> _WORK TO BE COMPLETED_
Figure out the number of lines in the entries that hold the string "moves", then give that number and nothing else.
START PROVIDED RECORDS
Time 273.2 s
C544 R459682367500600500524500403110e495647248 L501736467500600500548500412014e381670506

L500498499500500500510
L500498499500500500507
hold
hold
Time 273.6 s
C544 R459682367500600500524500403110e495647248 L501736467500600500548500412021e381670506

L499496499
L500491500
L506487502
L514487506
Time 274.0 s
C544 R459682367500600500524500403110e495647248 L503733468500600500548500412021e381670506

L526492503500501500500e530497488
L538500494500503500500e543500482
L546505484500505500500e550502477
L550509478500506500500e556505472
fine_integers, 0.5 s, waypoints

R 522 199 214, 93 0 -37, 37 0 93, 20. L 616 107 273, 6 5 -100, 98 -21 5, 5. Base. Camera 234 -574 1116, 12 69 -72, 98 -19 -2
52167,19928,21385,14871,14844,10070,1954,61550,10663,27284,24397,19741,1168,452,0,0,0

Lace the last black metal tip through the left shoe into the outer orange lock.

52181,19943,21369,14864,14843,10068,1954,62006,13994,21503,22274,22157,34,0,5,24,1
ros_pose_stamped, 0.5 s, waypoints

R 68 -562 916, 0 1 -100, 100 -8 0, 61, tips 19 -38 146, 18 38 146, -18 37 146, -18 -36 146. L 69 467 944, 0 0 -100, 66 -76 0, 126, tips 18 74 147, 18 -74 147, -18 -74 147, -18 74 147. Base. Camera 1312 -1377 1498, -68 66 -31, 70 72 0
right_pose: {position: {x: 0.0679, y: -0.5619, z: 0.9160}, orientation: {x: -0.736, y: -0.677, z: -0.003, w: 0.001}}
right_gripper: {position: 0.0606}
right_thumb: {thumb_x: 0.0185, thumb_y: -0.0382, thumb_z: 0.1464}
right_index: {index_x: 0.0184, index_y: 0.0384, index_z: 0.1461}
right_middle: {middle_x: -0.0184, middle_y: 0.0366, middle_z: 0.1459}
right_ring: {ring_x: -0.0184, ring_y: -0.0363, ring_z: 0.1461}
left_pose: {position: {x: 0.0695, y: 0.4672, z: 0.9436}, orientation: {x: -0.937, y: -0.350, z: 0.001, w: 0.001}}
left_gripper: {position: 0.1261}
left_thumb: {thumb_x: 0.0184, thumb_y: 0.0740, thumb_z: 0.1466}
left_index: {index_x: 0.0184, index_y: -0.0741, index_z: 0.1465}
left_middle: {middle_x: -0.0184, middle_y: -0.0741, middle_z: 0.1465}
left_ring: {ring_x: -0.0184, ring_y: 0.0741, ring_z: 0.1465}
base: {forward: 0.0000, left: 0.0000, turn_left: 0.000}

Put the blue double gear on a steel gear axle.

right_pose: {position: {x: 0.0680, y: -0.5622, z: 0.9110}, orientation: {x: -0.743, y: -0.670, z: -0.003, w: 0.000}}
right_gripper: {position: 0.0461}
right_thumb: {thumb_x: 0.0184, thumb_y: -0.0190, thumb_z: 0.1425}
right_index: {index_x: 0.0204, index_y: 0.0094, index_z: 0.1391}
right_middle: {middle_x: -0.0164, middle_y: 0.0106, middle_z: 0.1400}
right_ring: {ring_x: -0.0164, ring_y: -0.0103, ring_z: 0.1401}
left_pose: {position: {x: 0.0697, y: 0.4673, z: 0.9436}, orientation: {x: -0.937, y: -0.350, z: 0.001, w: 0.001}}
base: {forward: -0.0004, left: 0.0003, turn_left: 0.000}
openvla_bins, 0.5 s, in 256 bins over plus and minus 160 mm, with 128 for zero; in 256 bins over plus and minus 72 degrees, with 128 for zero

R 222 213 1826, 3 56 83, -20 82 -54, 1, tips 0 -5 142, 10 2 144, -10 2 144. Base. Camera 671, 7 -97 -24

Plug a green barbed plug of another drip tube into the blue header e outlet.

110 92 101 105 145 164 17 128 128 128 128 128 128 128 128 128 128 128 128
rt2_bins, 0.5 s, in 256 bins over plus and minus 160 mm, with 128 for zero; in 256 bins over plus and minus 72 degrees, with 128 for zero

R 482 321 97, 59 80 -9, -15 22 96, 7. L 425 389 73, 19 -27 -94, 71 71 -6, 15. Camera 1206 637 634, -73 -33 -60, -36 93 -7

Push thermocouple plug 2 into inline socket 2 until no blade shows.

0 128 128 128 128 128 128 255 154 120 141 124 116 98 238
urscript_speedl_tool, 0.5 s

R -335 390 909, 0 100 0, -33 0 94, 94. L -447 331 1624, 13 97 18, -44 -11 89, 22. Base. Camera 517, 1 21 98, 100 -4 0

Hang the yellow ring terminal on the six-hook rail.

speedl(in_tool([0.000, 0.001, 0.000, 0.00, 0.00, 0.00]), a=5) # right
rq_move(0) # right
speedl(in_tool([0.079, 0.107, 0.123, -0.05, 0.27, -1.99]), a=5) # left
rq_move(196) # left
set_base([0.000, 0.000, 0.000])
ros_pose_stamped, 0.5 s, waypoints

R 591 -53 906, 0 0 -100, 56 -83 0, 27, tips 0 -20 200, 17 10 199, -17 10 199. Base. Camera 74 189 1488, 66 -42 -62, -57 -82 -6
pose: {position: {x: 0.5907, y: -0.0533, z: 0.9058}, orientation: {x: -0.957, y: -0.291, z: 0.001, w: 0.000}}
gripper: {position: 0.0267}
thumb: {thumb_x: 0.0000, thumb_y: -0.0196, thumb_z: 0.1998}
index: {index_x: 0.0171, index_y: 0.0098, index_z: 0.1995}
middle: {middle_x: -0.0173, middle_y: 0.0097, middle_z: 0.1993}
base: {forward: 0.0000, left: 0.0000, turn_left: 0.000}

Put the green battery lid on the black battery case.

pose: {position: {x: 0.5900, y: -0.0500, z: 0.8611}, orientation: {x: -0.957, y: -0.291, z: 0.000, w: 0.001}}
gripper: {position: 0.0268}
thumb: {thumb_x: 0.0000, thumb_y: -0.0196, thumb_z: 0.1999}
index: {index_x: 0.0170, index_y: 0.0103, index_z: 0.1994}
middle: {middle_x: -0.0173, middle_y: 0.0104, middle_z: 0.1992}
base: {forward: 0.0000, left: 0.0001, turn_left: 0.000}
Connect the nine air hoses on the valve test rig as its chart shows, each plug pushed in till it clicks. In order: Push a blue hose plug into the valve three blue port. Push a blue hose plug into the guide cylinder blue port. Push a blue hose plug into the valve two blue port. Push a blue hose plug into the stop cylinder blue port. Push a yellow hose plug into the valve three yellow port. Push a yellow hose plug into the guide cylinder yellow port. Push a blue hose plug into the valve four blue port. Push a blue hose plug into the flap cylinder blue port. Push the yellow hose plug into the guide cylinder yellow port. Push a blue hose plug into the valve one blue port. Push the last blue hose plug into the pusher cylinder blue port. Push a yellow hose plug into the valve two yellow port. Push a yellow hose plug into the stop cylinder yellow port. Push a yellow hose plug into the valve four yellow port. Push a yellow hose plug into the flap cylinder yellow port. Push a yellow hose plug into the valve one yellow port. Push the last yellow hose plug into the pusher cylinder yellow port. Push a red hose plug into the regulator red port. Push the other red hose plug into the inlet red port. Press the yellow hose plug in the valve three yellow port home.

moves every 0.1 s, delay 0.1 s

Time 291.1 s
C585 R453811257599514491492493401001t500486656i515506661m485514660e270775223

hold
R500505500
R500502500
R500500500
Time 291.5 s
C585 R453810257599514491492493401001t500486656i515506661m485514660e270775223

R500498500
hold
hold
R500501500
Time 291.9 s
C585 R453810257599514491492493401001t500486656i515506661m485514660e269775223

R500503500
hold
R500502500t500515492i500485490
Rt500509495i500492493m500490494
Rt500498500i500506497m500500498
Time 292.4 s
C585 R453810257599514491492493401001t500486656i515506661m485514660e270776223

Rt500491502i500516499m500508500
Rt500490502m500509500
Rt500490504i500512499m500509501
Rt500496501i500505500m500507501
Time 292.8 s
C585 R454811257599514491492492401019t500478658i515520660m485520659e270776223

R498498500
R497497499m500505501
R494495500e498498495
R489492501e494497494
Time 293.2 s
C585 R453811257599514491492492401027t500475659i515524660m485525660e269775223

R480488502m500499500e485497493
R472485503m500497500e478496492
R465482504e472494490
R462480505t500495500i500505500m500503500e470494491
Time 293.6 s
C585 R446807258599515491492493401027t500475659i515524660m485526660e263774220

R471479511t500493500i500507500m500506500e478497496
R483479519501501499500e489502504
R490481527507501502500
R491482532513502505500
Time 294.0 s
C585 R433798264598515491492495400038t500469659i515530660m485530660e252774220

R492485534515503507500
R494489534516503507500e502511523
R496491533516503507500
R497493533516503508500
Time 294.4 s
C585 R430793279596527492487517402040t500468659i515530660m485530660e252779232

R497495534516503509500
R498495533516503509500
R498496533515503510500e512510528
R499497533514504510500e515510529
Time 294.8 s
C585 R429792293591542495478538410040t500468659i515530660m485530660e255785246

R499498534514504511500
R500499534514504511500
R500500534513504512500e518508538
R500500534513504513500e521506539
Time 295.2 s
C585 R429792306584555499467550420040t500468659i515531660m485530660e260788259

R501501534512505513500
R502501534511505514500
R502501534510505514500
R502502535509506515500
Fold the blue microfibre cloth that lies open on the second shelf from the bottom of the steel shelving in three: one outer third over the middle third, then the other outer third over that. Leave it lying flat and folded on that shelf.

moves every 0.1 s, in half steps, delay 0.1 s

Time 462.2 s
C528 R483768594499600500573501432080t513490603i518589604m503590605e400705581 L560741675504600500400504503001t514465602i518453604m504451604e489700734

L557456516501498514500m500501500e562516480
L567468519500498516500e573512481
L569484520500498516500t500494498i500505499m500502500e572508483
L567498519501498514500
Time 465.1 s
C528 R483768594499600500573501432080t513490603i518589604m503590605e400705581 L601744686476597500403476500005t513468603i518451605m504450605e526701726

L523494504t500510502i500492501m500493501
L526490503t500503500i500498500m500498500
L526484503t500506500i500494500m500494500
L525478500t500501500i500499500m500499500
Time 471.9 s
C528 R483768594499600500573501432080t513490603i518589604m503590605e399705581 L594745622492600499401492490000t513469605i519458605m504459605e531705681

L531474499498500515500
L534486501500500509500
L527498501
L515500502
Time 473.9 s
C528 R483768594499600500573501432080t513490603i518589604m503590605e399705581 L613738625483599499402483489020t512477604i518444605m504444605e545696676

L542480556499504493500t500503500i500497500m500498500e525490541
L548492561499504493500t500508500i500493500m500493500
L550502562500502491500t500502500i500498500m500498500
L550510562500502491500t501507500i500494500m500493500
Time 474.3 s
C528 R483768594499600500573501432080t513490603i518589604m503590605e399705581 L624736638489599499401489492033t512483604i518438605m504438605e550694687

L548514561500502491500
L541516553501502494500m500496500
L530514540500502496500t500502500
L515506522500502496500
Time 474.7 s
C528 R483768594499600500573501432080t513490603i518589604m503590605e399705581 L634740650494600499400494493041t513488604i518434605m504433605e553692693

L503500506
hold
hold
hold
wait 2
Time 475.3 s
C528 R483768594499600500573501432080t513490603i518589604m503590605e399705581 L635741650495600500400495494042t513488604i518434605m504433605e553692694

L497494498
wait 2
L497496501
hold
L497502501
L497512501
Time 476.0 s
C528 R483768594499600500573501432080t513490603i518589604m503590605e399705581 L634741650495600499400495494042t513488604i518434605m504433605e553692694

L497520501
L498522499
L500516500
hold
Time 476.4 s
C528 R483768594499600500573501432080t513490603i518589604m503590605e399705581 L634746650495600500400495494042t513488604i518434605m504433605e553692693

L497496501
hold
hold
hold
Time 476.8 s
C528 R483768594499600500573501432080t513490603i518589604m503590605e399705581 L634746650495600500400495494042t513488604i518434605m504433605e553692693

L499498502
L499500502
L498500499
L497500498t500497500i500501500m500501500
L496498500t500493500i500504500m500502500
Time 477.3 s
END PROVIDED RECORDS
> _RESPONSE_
2